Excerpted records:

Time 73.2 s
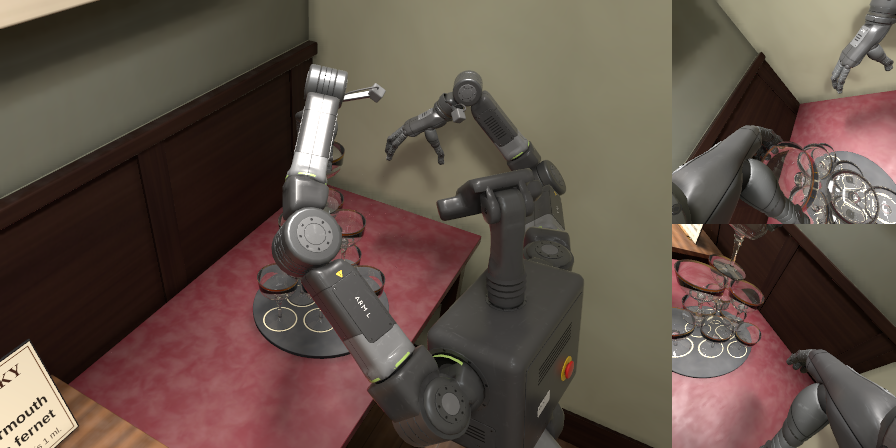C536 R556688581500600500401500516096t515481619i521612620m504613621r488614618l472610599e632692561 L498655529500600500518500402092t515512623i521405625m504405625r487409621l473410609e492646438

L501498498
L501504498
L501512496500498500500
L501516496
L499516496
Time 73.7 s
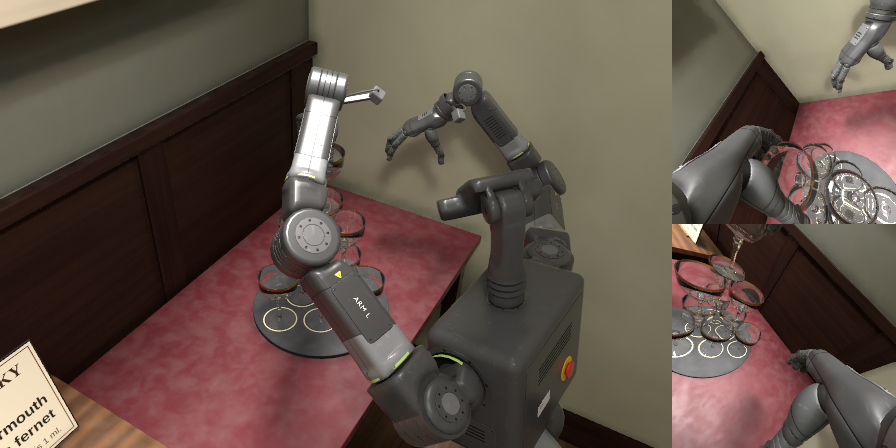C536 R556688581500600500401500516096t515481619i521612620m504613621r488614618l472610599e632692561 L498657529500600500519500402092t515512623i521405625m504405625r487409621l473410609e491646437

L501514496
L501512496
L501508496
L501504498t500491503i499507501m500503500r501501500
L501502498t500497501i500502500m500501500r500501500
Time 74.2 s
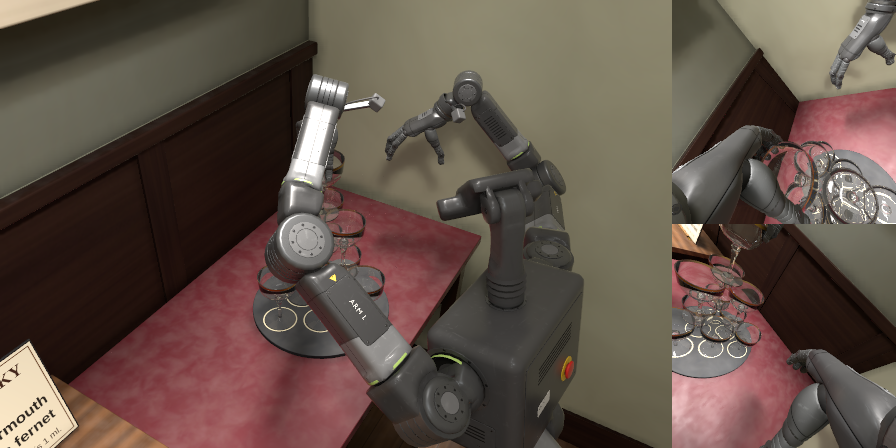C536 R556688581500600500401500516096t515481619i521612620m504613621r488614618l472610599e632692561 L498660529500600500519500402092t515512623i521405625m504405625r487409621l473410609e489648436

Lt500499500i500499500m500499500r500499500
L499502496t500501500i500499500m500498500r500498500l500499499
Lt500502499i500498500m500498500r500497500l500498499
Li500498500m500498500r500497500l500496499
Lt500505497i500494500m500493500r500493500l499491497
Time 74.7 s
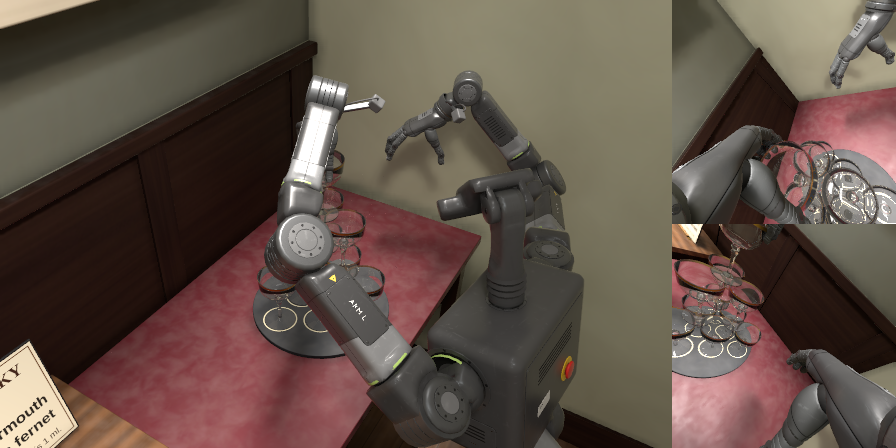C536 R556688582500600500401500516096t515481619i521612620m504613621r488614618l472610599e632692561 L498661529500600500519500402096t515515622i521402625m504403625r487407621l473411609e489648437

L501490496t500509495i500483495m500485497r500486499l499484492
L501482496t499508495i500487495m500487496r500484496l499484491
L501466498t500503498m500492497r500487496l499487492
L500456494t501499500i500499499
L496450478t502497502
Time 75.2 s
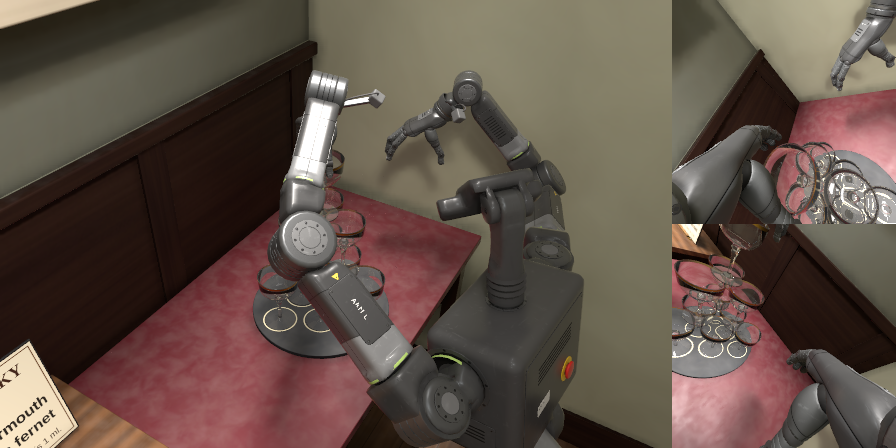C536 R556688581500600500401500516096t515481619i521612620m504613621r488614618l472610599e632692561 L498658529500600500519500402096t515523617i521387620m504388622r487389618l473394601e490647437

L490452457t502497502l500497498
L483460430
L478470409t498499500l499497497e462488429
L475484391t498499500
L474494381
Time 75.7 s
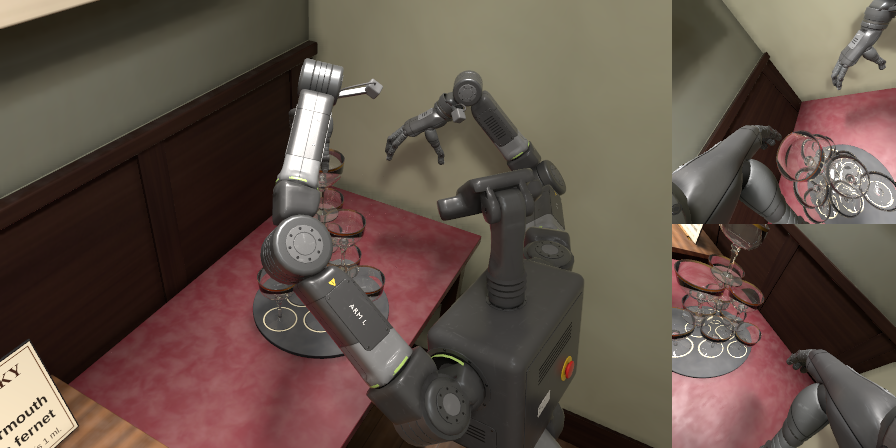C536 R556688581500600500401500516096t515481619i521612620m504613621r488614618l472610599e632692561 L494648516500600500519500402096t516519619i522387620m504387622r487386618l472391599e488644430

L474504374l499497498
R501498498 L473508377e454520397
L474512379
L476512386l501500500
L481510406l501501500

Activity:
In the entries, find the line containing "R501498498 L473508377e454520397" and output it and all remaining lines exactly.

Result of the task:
R501498498 L473508377e454520397
L474512379
L476512386l501500500
L481510406l501501500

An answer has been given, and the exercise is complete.